手で顔を覆ったまま勢いで言ってしまった……。
軽蔑の目で見られるのが怖くてルッカの顔が見れない。
あぁ沈黙が怖いよ……もう会うの辞めるとか言われたら……。
「……触りたいって、俺に?」
長い沈黙の後、ルッカがぽつりと呟く。
ええ、変態ですいません……。
……
……
……沈黙長くないですか?
呆れたか軽蔑したか……もしやもう帰ってるとかだったらどうしよう。
手の隙間からちらりと覗き見る。
良かったまだいる。
恐る恐る手を下ろしてルッカを見ると、美麗な顔が真っ赤に染まっていた。
「……!」
その表情に心臓がぎゅうっとなって、私の頬もまた熱くなる。
怒っ……てるわけじゃなさそうだよね。たぶん。
「あの……ごめんね。

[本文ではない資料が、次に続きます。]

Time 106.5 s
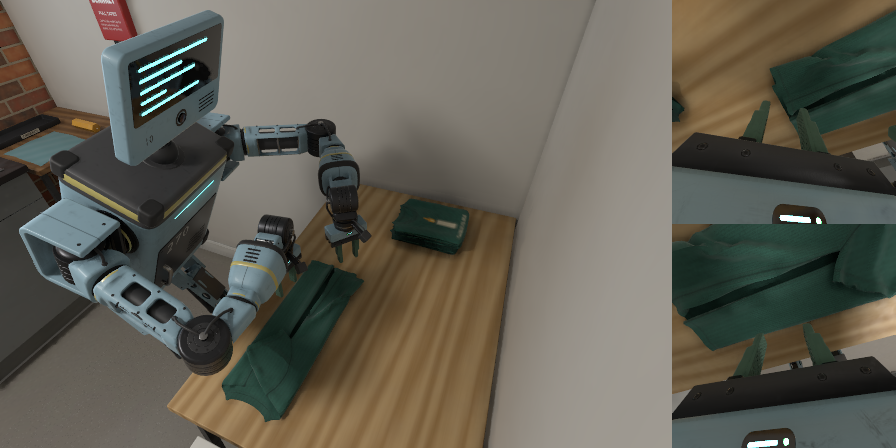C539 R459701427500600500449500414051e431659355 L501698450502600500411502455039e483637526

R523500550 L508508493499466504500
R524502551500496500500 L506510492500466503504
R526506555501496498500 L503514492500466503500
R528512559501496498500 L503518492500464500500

気持ち悪くない?」
聞いといて何だけど、気持ち悪いって言われたら泣きそうだ。
「……そ、んなことはない、けど」
赤く染まった顔のまま、ルッカは気まずそうに目を逸らしている。
そりゃこんなこと言われたら困るよね。
「……ごめんね、変なこと言って。ルッカが嫌がることは絶対しないって約束するから。だから嫌わないで下さい……」
縋るような気持ちで見つめていると、ルッカは戸惑った表情を一度リセットするように目を閉じた。
そしてゆっくり目を開くと意を決したように私を見る。
「ミオリ、よく俺のこと可愛いって言うけど俺は男だからね」
……存じております。
「そのうちミオリよりデカくなるし、力なら今だって俺の方があるし」
「うん」
ルッカが何を言いたいのかわからなくなって来たぞ。
「手、出して」
言われるまま右手を差し出すとその手を取って自分の左手に合わせる。
「ほら」
手の大きさを比べるとルッカの方が少し大きい。意外だな。そして指も綺麗だな。
「うん……?」
どうしよう、益々意味がわからない。
察しが悪くて困ったな。
私の表情を見てルッカは溜め息を吐く。
「……俺に触ったりしたら困るのはミオリの方だよってこと!」
……
……
……何で?
「ああっもう!この馬鹿!」
ルッカに初めて馬鹿と言われてしまいました。